Account portability, as proposed by the UAN, should help resolve this. To ensure employees do not withdraw the entire corpus, one could be allowed to withdraw the employee's contribution alone, not the employer's.
Sadagopan says though this proposal is positive, 10 per cent is too small an amount; he adds it should have been much higher, say, two-thirds. "With UAN for EPF holders, porting from one company to another is not a hassle. So, holding 10 per cent will not be a challenge," he says.
However, for subscribers who need the entire money, this could pose problems. "It is important to spread awareness about the need for retirement savings among subscribers. A proper blend of education and fiscal incentives might stop the practice of premature withdrawal," says Majumder.
Making employees' contribution optional below a certain income
The Budget proposed for employees below a particular monthly income threshold, contribution to the EPF should be optional, without affecting or reducing the employer's contribution.
The threshold, however, wasn't mentioned. In case the salary is low, if the PF contribution is not deducted from the employee's salary, it will increase the take-home salary. But without the employee's contribution, the PF corpus will be small.
This could result in hardships later, says Sadagopan.
Change in pension calculation; minimum pension of Rs 1,000/month
Currently, pension is based on the average of the salaries drawn in the past 60 months.

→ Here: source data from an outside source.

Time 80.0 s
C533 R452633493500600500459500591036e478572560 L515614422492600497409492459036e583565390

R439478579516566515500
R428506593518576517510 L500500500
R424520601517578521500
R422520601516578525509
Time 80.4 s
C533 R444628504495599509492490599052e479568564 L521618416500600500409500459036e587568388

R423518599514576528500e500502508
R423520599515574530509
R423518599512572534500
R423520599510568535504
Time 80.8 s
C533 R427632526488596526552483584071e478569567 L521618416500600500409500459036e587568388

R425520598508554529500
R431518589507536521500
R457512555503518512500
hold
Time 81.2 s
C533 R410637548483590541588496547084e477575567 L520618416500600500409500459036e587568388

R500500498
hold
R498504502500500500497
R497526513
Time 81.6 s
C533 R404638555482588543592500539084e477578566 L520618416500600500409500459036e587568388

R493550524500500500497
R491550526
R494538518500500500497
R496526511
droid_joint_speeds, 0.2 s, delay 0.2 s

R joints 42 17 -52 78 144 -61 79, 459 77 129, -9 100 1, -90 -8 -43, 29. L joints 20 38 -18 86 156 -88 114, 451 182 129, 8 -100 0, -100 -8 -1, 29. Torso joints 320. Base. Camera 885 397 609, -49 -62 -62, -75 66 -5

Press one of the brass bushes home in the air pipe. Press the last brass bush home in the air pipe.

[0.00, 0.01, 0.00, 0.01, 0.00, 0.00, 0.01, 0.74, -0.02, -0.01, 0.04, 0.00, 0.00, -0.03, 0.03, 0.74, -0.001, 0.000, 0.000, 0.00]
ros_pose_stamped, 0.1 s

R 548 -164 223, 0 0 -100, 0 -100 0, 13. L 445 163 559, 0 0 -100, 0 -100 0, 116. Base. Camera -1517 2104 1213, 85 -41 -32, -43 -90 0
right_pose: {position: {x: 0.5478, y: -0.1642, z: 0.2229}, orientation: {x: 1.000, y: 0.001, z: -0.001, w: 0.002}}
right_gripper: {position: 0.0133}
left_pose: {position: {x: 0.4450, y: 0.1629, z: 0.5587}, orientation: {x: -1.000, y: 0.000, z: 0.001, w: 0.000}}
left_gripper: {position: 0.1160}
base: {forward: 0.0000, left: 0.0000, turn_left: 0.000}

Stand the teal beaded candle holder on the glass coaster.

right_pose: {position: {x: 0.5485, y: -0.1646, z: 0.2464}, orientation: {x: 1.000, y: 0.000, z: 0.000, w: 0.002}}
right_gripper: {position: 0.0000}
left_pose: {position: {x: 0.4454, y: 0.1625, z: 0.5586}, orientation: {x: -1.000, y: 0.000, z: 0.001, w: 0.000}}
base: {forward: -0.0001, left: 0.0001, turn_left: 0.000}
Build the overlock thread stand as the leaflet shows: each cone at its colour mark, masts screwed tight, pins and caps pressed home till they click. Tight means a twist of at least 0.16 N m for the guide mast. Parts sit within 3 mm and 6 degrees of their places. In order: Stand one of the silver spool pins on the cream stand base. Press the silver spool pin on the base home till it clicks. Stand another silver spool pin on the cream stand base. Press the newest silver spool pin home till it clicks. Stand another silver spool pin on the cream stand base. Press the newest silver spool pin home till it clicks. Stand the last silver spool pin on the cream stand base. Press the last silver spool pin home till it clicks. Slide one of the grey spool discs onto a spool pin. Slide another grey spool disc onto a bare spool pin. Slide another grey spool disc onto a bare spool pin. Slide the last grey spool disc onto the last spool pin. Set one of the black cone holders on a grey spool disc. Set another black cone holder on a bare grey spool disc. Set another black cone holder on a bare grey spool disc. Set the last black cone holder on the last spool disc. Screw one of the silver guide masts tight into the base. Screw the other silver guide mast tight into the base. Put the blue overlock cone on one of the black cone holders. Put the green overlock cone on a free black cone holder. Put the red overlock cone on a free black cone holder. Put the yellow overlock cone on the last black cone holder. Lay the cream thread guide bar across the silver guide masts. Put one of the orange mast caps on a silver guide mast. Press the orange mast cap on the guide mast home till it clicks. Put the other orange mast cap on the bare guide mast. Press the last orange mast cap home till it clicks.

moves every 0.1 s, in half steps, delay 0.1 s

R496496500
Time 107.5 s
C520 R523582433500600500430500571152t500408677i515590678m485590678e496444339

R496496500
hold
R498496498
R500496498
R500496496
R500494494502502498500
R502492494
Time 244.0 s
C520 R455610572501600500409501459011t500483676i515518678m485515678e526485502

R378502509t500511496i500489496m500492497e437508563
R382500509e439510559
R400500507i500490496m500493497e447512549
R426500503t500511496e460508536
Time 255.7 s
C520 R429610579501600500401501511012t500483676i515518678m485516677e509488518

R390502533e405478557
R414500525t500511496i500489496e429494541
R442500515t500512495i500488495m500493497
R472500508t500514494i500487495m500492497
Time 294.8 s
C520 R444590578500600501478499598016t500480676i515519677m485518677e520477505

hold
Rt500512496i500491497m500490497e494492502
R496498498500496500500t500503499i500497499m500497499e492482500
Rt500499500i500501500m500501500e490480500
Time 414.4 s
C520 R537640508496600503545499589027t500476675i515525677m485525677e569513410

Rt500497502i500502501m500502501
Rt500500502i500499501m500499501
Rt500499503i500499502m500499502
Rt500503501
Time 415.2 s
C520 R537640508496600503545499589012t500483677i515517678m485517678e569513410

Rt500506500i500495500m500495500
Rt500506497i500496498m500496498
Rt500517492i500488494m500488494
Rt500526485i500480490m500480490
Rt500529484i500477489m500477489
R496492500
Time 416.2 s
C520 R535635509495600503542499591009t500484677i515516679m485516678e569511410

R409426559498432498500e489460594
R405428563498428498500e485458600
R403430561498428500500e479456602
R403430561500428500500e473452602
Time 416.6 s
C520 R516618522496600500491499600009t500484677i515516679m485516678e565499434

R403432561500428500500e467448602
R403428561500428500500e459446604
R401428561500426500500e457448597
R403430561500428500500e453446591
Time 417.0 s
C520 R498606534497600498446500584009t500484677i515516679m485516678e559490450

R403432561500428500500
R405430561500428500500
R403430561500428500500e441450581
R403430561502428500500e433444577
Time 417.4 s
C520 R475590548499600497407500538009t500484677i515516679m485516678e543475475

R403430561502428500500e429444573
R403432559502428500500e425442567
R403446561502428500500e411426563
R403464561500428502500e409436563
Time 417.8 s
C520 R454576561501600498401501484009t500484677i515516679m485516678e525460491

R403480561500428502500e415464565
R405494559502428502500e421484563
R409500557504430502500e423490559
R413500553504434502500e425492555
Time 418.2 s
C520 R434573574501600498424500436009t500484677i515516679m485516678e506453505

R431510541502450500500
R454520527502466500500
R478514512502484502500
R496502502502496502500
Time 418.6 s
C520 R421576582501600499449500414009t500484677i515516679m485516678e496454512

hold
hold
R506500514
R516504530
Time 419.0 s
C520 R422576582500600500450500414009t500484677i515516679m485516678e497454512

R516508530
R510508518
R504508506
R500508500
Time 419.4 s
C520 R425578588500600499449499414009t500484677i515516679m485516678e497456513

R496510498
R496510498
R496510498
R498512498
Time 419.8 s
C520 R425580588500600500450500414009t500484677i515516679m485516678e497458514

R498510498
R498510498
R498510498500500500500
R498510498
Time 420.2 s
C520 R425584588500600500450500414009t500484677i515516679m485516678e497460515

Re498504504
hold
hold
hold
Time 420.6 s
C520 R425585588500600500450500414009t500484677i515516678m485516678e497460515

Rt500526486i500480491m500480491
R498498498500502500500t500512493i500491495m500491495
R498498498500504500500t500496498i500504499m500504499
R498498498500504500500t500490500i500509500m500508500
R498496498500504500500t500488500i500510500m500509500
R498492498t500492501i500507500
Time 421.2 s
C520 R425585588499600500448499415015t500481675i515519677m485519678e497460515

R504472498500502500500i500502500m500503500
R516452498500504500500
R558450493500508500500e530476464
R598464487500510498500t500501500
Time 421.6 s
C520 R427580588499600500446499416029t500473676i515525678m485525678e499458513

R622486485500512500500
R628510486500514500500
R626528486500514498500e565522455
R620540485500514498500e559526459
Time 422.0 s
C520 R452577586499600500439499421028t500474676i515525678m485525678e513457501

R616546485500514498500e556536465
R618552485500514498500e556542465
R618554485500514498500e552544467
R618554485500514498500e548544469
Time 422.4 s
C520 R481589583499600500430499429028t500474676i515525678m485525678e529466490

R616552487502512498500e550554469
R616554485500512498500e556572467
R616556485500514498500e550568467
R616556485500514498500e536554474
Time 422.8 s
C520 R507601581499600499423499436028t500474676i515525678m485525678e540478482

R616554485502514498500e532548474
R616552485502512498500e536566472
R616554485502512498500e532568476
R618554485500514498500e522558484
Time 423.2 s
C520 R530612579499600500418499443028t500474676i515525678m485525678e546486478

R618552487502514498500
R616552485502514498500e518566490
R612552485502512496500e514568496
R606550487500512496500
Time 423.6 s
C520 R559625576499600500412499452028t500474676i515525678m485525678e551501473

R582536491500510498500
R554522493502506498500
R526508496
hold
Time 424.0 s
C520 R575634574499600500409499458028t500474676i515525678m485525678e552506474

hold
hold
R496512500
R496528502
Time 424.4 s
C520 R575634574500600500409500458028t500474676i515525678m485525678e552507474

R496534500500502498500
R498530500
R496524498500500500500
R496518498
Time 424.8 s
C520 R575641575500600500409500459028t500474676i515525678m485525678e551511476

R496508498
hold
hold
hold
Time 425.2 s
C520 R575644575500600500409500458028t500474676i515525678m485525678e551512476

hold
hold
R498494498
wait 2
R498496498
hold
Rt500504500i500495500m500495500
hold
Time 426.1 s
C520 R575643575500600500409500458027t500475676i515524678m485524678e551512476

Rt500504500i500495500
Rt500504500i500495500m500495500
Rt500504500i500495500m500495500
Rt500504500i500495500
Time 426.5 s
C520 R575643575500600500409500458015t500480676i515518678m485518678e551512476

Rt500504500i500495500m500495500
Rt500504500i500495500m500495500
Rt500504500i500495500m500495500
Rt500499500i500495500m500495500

It has been proposed this be changed to the past 30 months. If that is the case, the pension amount will increase for most subscribers.
But a minimum pension of Rs 1,000 a month does not help retirees, given the current high prices, says Majumder.
Amarpal Chadha, tax partner, EY India, says, "There have been many improvements over the recent past in the way EPFO operates, the kind of facilities provided to contributors/employers like online facility, SMS alerts for monthly credit into the account, etc. Earlier, it was time-consuming to get a PF account transferred/withdrawal from the account. However, there has been significant improvement in the processing time over the recent past. Having said that, better coordination with employers and putting right control measures in place at the PF organisation might help in streamlining processes like PF transfer/withdrawal much better."
THE RATIONALE BEHIND THE PROPOSALS
A senior EPFO official explains
Basic plus allowance: The labour ministry is yet to decide on a proposal to calculate provident fund based on basic pay and allowances. There is some opposition from employers, as this will mean more contribution from their side
Increasing pension contribution: The proposal to increase pension contribution from 58 to 60 years is only an enabling one; the contribution is voluntary, as some employees retire at the age of 60. Earlier, there was no provision to contribute towards pension after one is aged 58. The move will help subscribers, as they could earn interest on the additional contribution
Withholding 10% of the corpus: The proposal to withhold 10 per cent of the corpus till a subscriber is 50 is aimed at stabilising the UAN. The EPF should serve as a true social security, not like a savings bank account. In fact, in most developed countries, 30-40 per cent of an employer’s contribution is not given to the subscriber before retirement.